却在沙发一侧拐角处的一个小橱柜里翻出来一个精装的盒子,纯黑的铜版纸印刷,烫着金色的复古花边,很是精致。严肃见了觉得奇怪,便不由得把盒子打开想看看里面装的什么珍宝。
却不料盒子打开后,入目的却是一幅让人喷鼻血的画面。上面印着几个日文,严肃虽然日文不怎么精通,但这几个字还是认识的,尤其是那个人名,可是基地里那些崽子们津津乐道的苍老师。
严上校的脸色一时三变,眼神闪烁,诡异莫测。
半晌之后,严上校决定按兵不动,把盒子拿抹布擦拭干净后,原地放回去,继续打扫卫生。
等里里外外都收拾完毕后,上校先生进洗浴间把自己又清理了一遍,换上干净的睡衣擦着头发出来,悄悄地摸到了宁姑娘的身边。小丫头正十指翻飞专心敲字。

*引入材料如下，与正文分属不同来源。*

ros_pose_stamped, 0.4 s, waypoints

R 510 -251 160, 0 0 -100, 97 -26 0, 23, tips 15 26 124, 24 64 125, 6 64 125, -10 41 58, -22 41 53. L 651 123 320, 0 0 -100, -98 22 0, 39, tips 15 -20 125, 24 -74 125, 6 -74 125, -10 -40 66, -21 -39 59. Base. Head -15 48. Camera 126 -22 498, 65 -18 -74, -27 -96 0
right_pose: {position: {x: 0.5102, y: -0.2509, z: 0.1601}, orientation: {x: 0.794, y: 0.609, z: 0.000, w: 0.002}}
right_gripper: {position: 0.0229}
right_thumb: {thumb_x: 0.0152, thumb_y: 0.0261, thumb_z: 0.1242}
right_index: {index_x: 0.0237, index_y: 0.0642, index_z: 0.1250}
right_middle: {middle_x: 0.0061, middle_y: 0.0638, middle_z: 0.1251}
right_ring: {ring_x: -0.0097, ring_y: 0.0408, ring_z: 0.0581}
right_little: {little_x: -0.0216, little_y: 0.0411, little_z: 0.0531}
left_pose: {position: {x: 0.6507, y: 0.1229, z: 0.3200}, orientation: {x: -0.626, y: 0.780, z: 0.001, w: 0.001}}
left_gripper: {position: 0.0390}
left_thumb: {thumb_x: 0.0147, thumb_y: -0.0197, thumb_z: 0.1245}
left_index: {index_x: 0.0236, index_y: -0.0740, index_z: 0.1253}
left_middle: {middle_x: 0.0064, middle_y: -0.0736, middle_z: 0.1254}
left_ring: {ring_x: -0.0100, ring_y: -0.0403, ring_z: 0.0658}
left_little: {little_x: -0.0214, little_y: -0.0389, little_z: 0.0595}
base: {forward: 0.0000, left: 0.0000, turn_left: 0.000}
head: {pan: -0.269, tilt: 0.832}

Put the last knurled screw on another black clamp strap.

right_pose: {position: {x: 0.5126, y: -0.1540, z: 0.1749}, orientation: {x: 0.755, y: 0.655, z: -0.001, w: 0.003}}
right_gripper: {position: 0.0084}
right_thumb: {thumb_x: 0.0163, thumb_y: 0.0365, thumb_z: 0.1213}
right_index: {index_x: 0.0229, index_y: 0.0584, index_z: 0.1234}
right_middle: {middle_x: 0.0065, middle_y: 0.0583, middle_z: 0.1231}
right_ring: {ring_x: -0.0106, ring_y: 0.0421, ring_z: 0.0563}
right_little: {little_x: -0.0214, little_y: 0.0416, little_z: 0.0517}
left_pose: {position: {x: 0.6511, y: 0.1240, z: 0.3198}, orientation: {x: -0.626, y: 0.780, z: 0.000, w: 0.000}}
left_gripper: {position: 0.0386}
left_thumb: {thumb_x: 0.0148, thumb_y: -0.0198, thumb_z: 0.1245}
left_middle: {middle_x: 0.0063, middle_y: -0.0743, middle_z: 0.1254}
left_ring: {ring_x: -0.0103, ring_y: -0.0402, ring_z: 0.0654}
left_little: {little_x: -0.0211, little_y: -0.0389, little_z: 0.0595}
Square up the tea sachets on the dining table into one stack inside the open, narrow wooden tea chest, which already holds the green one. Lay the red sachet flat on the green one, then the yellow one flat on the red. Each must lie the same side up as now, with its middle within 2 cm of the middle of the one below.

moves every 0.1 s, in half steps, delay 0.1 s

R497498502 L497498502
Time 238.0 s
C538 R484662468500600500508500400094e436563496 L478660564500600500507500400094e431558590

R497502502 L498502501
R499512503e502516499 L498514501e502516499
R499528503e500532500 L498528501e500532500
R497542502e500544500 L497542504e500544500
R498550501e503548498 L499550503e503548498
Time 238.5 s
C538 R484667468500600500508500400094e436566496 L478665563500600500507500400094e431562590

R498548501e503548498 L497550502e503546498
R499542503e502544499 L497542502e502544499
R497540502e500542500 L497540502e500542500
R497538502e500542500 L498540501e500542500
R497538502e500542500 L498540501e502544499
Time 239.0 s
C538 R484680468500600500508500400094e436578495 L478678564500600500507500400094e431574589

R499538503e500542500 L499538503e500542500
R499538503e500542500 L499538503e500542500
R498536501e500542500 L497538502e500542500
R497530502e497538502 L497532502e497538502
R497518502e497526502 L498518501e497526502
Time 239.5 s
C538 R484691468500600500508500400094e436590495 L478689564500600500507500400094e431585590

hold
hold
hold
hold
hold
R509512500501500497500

“唔?”宁姑娘正在整编《巾帼首相》的稿子,其中有一段是写上官婉儿跟她的情人李贤在一起偷欢。
严肃目力过人,一凑过来便看见了那段旖旎的文字。
宁可原本安心的改编文字,却被身边某人身上的热气一烘,弄得心里有些烦躁,心里不清净,事情当然做不成,一转头想要推开某人,却见这家伙认真的盯着自己的电脑屏幕,看的正带劲。
“咦?难得你也能看得进去我写的东西啊?”
“啧!”严肃叹息摇头,“宝贝,你写的这个,于情于理都不符合啊。”
“什么啊?”宁可转头去看,忽然间想起自己正在编辑的一段文字正跟欢爱有关,原本是一段纯H的情节,却被这家伙一字不漏的看了进去。于是她立刻伸手把电脑扣下去:“不许看!”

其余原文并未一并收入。